This is the final installment of a four-part report on selected talks from the 10th IASP Research Symposium, The Genetics of Pain: Science, Medicine and Drug Development, held 7-9 February 2012 in Miami, Florida, US. See also Part 1, Part 2, and
Part 3, or download a PDF of the entire report.
The following is an updated version of a story originally published on 16 March 2012.
There are two main reasons to track down genes involved in pain. One is to help identify people at risk for pain, and the other is to illuminate new mechanisms and, ultimately, novel targets for therapy. The translational value of genetic research as a pathway to drug discovery was on display in several presentations throughout the meeting.

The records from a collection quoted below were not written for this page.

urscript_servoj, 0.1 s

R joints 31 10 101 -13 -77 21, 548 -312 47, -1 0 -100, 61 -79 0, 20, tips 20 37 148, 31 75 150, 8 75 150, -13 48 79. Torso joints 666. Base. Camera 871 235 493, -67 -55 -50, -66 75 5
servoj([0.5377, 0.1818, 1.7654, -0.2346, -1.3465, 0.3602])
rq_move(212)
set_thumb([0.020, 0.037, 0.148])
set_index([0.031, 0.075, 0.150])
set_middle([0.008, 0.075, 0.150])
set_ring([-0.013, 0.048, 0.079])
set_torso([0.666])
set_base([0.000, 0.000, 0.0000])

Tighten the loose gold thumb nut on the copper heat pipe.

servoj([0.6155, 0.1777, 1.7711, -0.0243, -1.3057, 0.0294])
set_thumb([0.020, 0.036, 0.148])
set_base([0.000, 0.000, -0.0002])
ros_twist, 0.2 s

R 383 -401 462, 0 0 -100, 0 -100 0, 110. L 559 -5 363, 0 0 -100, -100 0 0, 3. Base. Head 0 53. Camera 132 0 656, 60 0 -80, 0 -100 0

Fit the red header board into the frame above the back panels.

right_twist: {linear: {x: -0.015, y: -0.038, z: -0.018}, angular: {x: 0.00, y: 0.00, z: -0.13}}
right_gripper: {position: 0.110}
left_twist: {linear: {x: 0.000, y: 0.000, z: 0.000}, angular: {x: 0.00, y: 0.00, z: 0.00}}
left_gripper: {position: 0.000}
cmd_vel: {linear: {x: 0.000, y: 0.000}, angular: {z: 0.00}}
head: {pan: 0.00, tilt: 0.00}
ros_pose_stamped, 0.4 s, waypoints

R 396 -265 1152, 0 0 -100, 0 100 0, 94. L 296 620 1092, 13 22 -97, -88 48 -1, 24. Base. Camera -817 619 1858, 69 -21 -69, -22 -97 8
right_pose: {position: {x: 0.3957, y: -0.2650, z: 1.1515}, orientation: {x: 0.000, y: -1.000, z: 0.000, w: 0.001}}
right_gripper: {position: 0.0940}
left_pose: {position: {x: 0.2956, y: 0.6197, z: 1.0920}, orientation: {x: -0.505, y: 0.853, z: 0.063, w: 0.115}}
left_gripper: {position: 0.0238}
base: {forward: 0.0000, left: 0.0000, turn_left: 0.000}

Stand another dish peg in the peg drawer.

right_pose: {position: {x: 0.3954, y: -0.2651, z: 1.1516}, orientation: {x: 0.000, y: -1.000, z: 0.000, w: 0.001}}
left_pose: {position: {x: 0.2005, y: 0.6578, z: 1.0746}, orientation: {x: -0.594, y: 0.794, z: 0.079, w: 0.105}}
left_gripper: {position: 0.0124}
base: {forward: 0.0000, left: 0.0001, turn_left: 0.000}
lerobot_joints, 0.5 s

Clifford Woolf, Children’s Hospital Boston, US, showed the twists and turns that ensue in moving from gene to potential treatment. In his case, a novel gene led researchers to consider a new use for an old drug.
The novel gene is GCH1, which encodes GTP cyclohydrolase, the rate-limiting enzyme in the synthesis of tetrahydrobiopterin (BH4). BH4 is a cofactor required for enzymes that produce catecholamines (dopamine, epinephrine, norepinephrine), serotonin, and nitric oxide. Woolf and colleagues discovered GCH1 in a genomewide expression profiling of genes that were upregulated in rat models of neuropathic pain, and went on to show that the enzyme, and BH4, control neuropathic and inflammatory pain in rodents. That finding translated to humans, where they showed that a haplotype for human GCH1 that caused decreased enzyme activity was associated with a lower risk of chronic pain, and with reduced sensitivity to pain (Tegeder et al., 2006; Tegeder et al., 2008). This result has since been replicated (Campbell et al., 2009; Lötsch et al., 2010; Kim et al., 2010).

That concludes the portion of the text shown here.